Supported data source types
This page provides information about the data source types that Snorkel Flow supports. You can follow the steps outlined in Data preparation and Data upload to prepare and upload your dataset into Snorkel Flow.
Snorkel flow supports the following types of data sources: Cloud storage, local files, SQL, Databricks SQL, Google BigQuery, and Snowflake.
For SQL, Snowflake, Google BigQuery, and Databricks SQL, your credentials are encrypted, stored, and managed by Snorkel Flow.
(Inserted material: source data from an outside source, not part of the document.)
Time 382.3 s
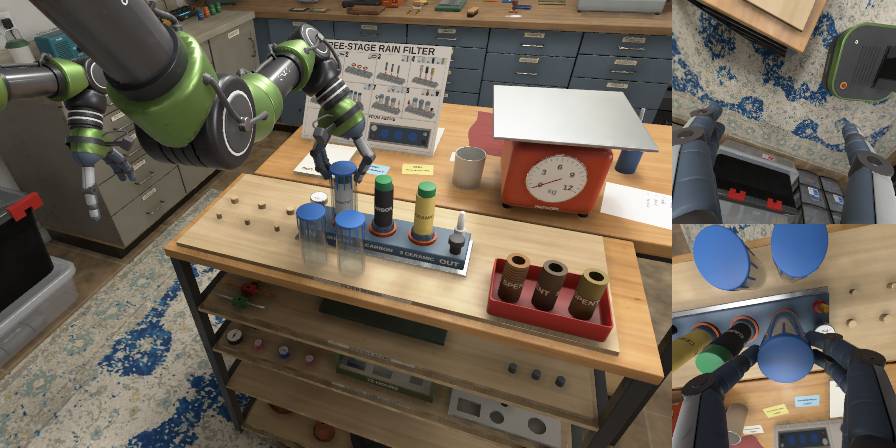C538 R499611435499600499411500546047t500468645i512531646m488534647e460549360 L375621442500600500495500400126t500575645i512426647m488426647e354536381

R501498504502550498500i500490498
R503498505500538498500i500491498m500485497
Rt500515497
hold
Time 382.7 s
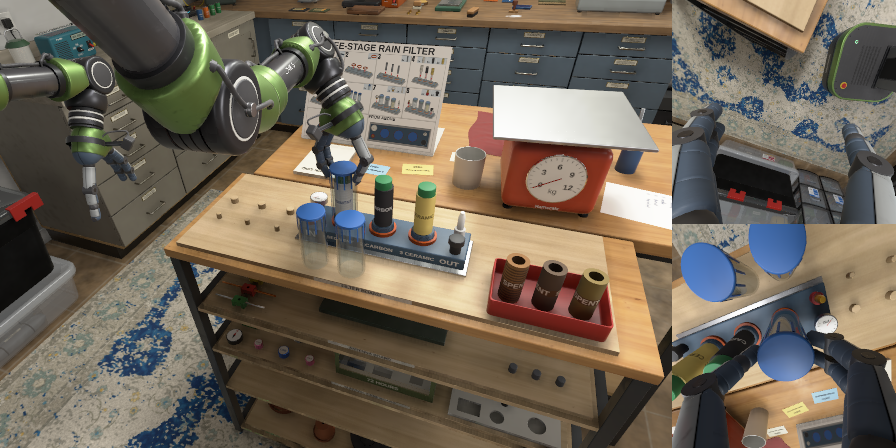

Credentials are not logged or stored unencrypted.
Cloud storage
Select Cloud Storage to add data sources from Snorkel Flow’s MinIO object storage or cloud services like AWS S3.
For the File path field, use:
minio://
paths (e.g.,minio://mybucket/train.parquet
) for files in Snorkel Flow’s MinIO object storage.s3://
(e.g.,s3://mybucket/train.parquet
) paths for files in AWS S3.
If you are using a cloud service like AWS S3 and your storage bucket is private, your Snorkel Flow instance will need to have access via an instance role. Please reach out to your administrator to configure access to private storage buckets.
Local file
Select File Upload to add data sources from your local machine. You must upload a Parquet or CSV file.
Local data upload currently only supports data source files up to a maximum size of 100MB. If your data files are too large, you should instead use MinIO or a cloud storage service like AWS S3.
SQL
Select SQL DB to add data sources from queries against SQL databases like Postgres and SQLite.
Fill out the required fields:
- Connection URI: A database connection string, for example, those that are used by SQLAlchemy.
- SQL query: A SQL query where each result row is a data point.
Databricks SQL
Select Databricks SQL to add data sources from queries against a Databricks SQL warehouse. Currently, all table columns are read.
Fill out the required fields:
- Server hostname: The server hostname of your Databricks SQL warehouse.
- HTTP path: The HTTP path of your Databricks SQL warehouse.
- Access token: Your Databricks access token.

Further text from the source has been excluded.